Without going into complexities, here how you can understand the Transformer Architecture. If we start considering a Transformer for language translation as a simple black box, it would take a sentence in one language, English for instance, as an input and output its translation in English.

If we dive a little bit, we observe that this black box(Transformer) is composed of two main parts:

The encoder takes in our input and outputs a matrix representation of that input. For instance, the English sentence “How are you?”
The decoder takes in that encoded representation and iteratively generates an output. In our example, the translated sentence “¿Cómo estás?”

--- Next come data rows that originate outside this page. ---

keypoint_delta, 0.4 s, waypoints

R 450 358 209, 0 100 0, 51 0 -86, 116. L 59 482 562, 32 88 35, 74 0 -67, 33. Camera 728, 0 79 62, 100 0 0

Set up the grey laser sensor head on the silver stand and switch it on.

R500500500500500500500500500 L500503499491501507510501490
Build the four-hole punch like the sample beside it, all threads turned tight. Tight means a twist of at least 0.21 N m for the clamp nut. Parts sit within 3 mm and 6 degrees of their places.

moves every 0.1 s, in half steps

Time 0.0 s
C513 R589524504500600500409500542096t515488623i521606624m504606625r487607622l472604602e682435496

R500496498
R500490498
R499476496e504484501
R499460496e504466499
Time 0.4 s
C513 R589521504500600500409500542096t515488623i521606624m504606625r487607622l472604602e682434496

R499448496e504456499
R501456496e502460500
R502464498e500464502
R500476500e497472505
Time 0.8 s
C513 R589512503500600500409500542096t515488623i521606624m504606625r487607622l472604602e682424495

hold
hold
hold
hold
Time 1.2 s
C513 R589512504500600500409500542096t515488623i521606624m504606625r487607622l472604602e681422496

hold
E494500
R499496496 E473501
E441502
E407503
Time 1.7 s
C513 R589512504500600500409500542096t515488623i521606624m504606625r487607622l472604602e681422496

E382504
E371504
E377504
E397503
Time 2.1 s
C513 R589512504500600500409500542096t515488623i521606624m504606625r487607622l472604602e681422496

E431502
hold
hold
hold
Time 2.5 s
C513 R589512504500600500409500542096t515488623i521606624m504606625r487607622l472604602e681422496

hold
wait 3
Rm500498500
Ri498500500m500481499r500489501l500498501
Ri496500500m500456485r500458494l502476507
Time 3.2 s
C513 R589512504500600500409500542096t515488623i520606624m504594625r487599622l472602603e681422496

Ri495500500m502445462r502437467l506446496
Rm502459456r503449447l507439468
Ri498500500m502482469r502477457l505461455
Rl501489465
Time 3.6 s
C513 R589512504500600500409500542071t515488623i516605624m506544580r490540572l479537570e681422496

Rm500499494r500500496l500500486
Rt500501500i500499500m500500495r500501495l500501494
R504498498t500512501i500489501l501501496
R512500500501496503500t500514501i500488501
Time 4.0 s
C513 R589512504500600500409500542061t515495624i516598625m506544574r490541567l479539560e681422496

The Transformer architecture was originally designed for translation. During training, the encoder receives inputs (sentences) in a certain language, while the decoder receives the same sentences in the desired target language. In the encoder, the attention layers can use all the words in a sentence. The decoder, however, works sequentially and can only pay attention to the words in the sentence that it has already translated.

Does all Transformer Models follow this architecture?
The answer to this question is NO. Not all Transformer models follow this exact architecture. The basic Transformer architecture, as described, consists of an encoder and a decoder designed for sequence-to-sequence tasks like translation. However, there are several variants of the Transformer architecture tailored for different NLP tasks.

Categories

Broadly, Transformers can be grouped into three categories:

BERT-like (Encoder-only models)
GPT-like (Decoder-only models)
BART/T5-like (Encoder-decoder models)

1. Encoder models

Encoder models use only the encoder of a Transformer model. At each stage, the attention layers can access all the words in the initial sentence. These models are often characterized as having “bi-directional” attention, and are often called auto-encoding models.

Encoder models are best suited for tasks requiring an understanding of the full sentence, such as sentence classification, named entity recognition (and more generally word classification), and extractive question answering.

BERT has Encoder-only architecture. Input is text and output is sequence of embeddings.

2. Decoder models

Decoder models use only the decoder of a Transformer model. At each stage, for a given word the attention layers can only access the words positioned before it in the sentence. These models are often called auto-regressive models.

The pretraining of decoder models usually revolves around predicting the next word in the sentence. These models are best suited for tasks involving text generation.

GPT-2 has Decoder-only architecture. Input is text and output is the next word (token), which is then appended to the input.

3. Encoder-decoder/ Sequence-to-sequence models

Encoder-decoder models (also called sequence-to-sequence models) use both parts of the Transformer architecture. At each stage, the attention layers of the encoder can access all the words in the initial sentence, whereas the attention layers of the decoder can only access the words positioned before a given word in the input.

Sequence-to-sequence models are best suited for tasks revolving around generating new sentences depending on a given input, such as summarization, translation, or generative question answering.

T5 has Encoder-Decoder or Full-Transformer. Input is text and output is the next word (token), which is then appended to the decoder-input.

Limitations

Pretrained models are powerful yet inherently limited. They are trained on extensive datasets that may contain a mix of high-quality and problematic content from the internet. Consequently, there’s a risk of the model producing biased content, including sexist, racist, or homophobic material. Merely fine-tuning the model with specific data does not eradicate these biases.